Department of Biomedical Informatics, Vanderbilt University Medical Center, Nashville, TN, USA.
Department of Biomedical Informatics, Vanderbilt University Medical Center, Nashville, TN, USA.
Am J Hum Genet. 2023 Sep 7;110(9):1522-1533. doi: 10.1016/j.ajhg.2023.07.012. Epub 2023 Aug 21.
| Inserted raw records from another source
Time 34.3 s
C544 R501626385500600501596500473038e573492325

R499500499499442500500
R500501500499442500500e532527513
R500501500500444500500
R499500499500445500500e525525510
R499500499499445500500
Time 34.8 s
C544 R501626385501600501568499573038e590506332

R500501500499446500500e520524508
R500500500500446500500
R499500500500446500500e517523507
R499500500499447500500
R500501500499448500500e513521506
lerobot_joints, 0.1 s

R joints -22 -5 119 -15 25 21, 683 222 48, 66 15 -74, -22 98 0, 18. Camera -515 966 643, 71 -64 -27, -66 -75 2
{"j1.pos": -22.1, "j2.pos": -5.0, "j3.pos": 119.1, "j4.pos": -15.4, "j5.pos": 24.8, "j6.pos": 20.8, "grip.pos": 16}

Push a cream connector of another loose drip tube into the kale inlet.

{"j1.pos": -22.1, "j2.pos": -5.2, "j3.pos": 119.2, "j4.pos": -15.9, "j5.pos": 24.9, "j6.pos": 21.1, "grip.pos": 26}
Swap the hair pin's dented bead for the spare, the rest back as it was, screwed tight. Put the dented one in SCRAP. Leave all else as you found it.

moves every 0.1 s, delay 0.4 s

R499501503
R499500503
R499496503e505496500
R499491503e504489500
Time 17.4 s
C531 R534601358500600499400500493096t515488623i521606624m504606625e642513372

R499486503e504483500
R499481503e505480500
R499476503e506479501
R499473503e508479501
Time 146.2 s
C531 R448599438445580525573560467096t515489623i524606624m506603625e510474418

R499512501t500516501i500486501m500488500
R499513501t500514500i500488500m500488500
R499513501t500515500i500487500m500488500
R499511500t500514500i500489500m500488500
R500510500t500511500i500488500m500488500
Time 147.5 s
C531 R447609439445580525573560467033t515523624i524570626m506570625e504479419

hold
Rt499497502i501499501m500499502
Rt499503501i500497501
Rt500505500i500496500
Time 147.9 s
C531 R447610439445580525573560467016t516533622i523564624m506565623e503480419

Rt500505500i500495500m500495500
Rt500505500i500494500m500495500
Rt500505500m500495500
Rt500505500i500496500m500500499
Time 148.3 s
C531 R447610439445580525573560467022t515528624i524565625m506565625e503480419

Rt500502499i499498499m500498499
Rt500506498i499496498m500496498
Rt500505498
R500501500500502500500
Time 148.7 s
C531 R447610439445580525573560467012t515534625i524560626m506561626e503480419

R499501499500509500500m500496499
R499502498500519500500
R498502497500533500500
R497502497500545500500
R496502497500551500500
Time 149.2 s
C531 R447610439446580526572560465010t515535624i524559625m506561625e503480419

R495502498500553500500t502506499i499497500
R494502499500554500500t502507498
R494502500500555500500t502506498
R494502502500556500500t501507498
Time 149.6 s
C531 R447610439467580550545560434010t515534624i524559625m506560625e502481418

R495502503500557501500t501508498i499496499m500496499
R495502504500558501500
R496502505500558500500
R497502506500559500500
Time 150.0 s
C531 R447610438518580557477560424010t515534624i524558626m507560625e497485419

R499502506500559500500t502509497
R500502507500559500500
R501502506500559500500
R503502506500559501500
Population-scale biobanks linked to electronic health record data provide vast opportunities to extend our knowledge of human genetics and discover new phenotype-genotype associations. Given their dense phenotype data, biobanks can also facilitate replication studies on a phenome-wide scale. Here, we introduce the phenotype-genotype reference map (PGRM), a set of 5,879 genetic associations from 523 GWAS publications that can be used for high-throughput replication experiments. PGRM phenotypes are standardized as phecodes, ensuring interoperability between biobanks. We applied the PGRM to five ancestry-specific cohorts from four independent biobanks and found evidence of robust replications across a wide array of phenotypes. We show how the PGRM can be used to detect data corruption and to empirically assess parameters for phenome-wide studies. Finally, we use the PGRM to explore factors associated with replicability of GWAS results.
人群规模的生物银行与电子健康记录数据相结合,为扩展人类遗传学知识和发现新的表型-基因型关联提供了巨大的机会。鉴于它们密集的表型数据,生物银行还可以促进在全表型范围内进行复制研究。在这里,我们介绍表型-基因型参考图谱(PGRM),这是一套来自 523 项 GWAS 出版物的 5879 个遗传关联,可以用于高通量复制实验。PGRM 表型被标准化为 phecode,确保了生物库之间的互操作性。我们将 PGRM 应用于来自四个独立生物库的五个特定祖先的队列中,发现了广泛表型中稳健复制的证据。我们展示了如何使用 PGRM 来检测数据损坏,并对全表型研究的参数进行实证评估。最后,我们使用 PGRM 来探索与 GWAS 结果可重复性相关的因素。